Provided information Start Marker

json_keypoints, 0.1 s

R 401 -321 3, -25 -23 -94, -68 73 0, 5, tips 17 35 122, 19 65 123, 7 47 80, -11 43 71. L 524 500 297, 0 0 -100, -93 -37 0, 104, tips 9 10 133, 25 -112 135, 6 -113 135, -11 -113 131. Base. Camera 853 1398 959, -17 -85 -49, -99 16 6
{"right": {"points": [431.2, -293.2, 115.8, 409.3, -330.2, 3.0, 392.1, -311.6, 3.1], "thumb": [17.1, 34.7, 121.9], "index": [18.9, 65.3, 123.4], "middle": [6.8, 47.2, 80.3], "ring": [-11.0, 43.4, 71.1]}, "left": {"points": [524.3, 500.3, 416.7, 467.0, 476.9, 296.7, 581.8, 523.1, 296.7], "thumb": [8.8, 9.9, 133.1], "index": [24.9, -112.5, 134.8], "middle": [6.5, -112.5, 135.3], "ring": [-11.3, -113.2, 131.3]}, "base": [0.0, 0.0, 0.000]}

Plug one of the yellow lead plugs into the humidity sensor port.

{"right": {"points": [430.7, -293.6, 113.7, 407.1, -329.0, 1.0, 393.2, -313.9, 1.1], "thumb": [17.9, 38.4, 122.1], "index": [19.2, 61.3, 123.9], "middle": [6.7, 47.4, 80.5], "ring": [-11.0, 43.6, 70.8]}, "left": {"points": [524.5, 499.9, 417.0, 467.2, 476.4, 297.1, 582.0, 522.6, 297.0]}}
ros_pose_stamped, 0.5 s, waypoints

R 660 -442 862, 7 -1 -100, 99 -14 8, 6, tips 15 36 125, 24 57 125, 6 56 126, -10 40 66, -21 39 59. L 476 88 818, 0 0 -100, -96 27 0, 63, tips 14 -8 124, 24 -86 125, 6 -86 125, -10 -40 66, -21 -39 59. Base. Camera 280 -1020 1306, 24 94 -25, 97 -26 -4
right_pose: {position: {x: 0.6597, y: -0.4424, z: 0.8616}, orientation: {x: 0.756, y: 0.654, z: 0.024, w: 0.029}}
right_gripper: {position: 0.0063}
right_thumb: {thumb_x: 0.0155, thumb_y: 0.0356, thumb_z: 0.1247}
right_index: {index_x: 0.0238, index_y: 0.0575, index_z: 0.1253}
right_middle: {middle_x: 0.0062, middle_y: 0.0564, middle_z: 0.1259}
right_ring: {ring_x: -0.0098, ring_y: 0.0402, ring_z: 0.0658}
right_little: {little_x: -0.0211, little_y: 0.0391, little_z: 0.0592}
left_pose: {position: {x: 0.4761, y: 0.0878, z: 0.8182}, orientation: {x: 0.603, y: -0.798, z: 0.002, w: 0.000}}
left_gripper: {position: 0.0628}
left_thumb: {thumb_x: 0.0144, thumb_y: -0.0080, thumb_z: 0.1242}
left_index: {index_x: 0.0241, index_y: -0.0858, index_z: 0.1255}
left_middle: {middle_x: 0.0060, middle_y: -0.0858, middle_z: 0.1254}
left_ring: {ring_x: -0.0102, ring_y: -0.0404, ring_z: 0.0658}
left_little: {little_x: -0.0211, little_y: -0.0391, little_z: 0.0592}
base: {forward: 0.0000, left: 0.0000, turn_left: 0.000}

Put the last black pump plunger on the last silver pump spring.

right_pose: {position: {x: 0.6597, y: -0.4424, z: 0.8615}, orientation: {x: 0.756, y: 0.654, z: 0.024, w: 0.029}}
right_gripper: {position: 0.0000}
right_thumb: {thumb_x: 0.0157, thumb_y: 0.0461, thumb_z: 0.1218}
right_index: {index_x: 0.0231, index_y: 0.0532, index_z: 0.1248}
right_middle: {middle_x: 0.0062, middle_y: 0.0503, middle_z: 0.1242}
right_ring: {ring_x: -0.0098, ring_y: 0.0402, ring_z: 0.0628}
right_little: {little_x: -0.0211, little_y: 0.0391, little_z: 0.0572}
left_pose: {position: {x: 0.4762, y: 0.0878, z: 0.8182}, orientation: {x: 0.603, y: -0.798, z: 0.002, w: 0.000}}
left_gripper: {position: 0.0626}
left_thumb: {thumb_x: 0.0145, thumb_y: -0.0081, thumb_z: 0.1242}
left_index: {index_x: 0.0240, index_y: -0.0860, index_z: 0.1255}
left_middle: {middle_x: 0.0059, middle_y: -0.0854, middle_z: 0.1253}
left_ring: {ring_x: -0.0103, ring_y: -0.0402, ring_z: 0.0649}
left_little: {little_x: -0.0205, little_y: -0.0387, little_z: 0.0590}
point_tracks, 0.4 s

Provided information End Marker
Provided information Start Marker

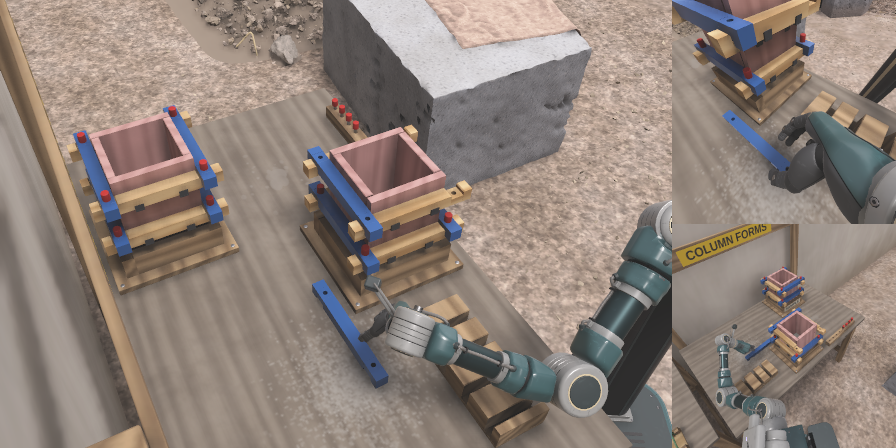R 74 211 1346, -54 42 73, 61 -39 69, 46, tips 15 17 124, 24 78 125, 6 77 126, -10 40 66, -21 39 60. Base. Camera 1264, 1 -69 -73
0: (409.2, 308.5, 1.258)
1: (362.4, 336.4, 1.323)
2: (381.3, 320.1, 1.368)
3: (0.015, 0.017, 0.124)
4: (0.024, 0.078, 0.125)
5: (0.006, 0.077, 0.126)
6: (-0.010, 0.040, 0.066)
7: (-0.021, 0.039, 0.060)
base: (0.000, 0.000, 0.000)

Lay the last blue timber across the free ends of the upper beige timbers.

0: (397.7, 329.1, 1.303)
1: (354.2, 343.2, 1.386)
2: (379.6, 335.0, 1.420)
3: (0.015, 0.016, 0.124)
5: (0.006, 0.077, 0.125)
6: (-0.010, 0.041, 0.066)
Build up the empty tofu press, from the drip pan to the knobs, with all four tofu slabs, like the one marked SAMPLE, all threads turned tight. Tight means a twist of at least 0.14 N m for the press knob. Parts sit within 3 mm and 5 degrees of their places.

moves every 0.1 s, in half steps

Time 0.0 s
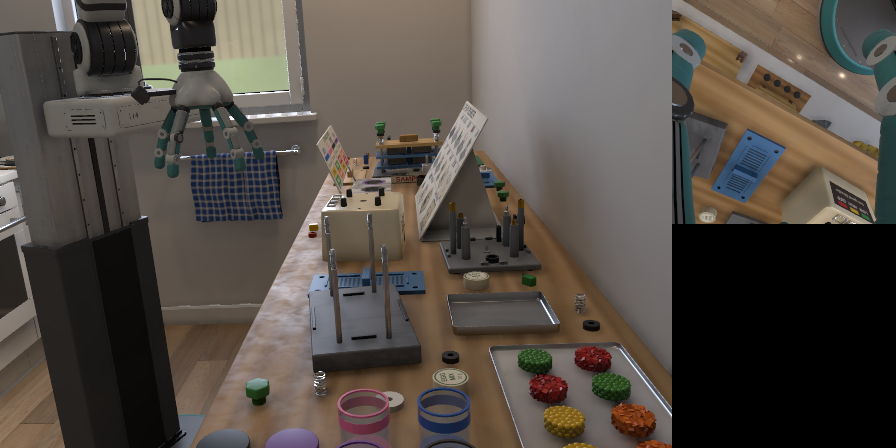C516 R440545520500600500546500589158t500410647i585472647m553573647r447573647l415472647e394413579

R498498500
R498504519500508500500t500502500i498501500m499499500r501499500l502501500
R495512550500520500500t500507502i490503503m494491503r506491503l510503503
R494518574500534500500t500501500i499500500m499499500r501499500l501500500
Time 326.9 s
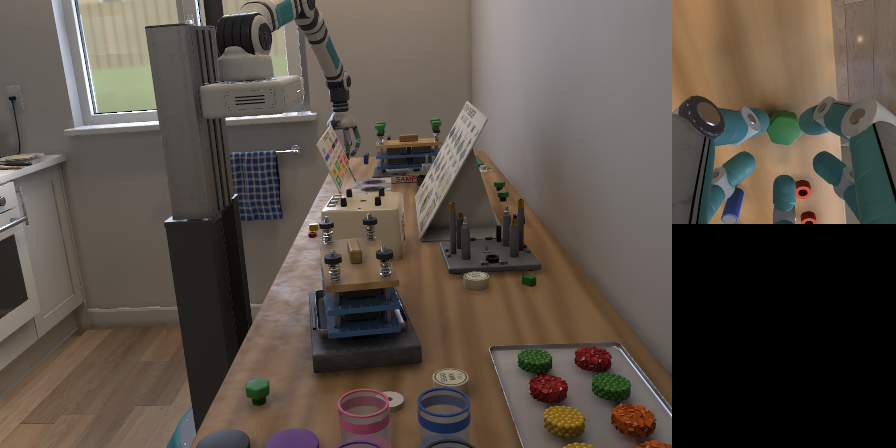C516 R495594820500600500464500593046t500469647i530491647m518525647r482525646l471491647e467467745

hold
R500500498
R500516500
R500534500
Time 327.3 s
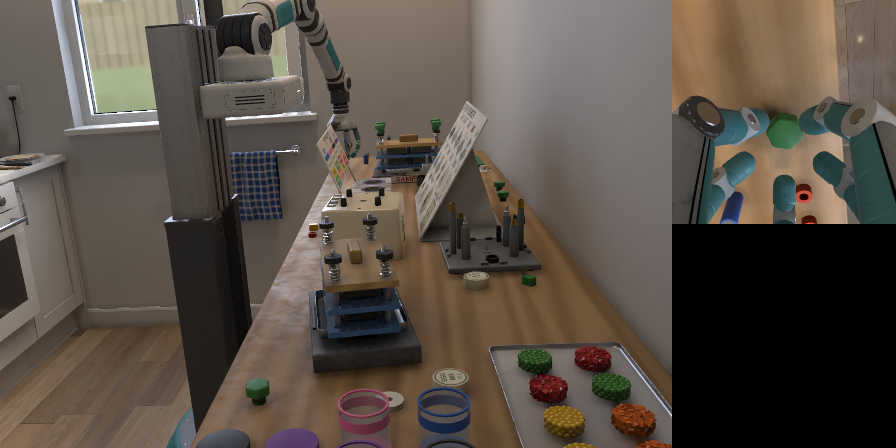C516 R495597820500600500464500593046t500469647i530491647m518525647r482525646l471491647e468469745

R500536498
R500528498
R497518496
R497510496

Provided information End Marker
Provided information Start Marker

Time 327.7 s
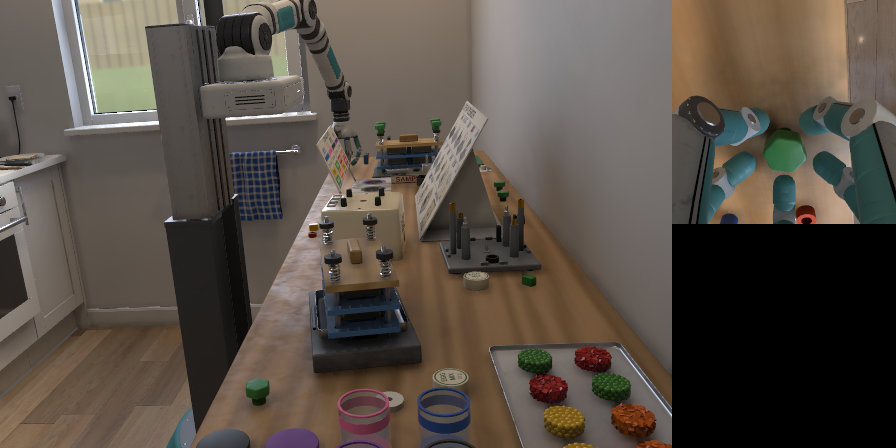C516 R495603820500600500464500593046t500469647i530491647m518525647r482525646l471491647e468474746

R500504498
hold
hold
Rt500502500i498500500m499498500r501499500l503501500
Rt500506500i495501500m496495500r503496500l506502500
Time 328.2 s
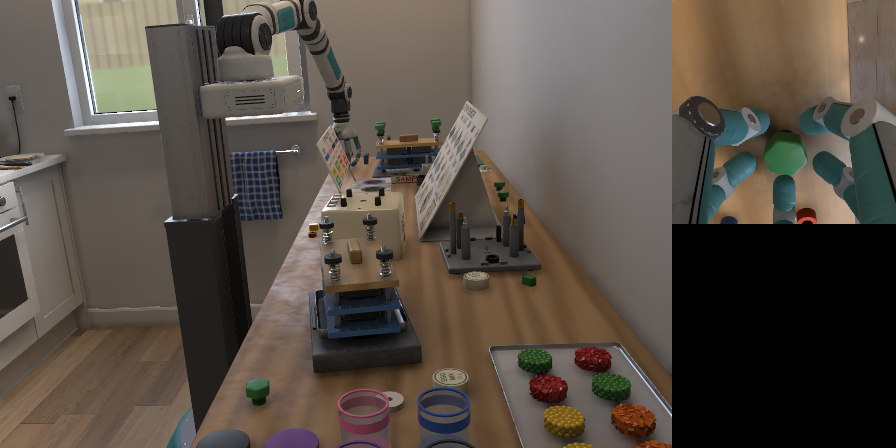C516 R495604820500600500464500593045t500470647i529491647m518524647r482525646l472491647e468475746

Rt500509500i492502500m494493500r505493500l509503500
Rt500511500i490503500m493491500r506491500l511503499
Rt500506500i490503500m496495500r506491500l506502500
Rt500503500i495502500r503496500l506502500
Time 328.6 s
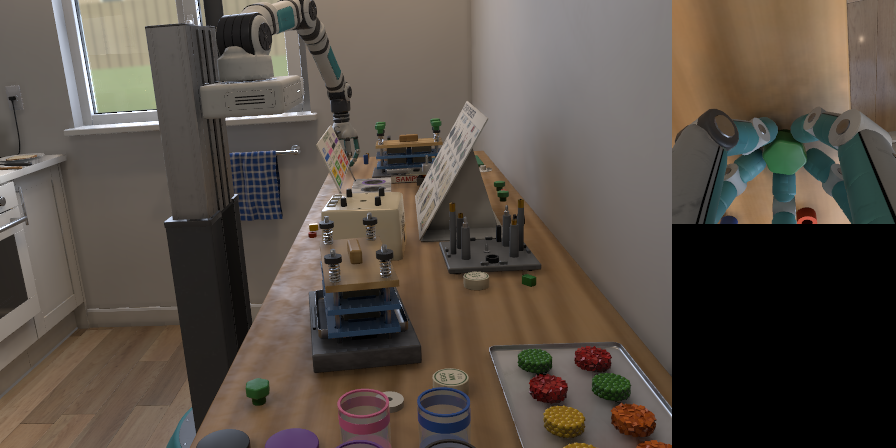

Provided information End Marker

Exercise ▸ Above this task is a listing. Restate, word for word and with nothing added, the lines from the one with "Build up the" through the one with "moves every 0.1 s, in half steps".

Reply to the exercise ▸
Build up the empty tofu press, from the drip pan to the knobs, with all four tofu slabs, like the one marked SAMPLE, all threads turned tight. Tight means a twist of at least 0.14 N m for the press knob. Parts sit within 3 mm and 5 degrees of their places.

moves every 0.1 s, in half steps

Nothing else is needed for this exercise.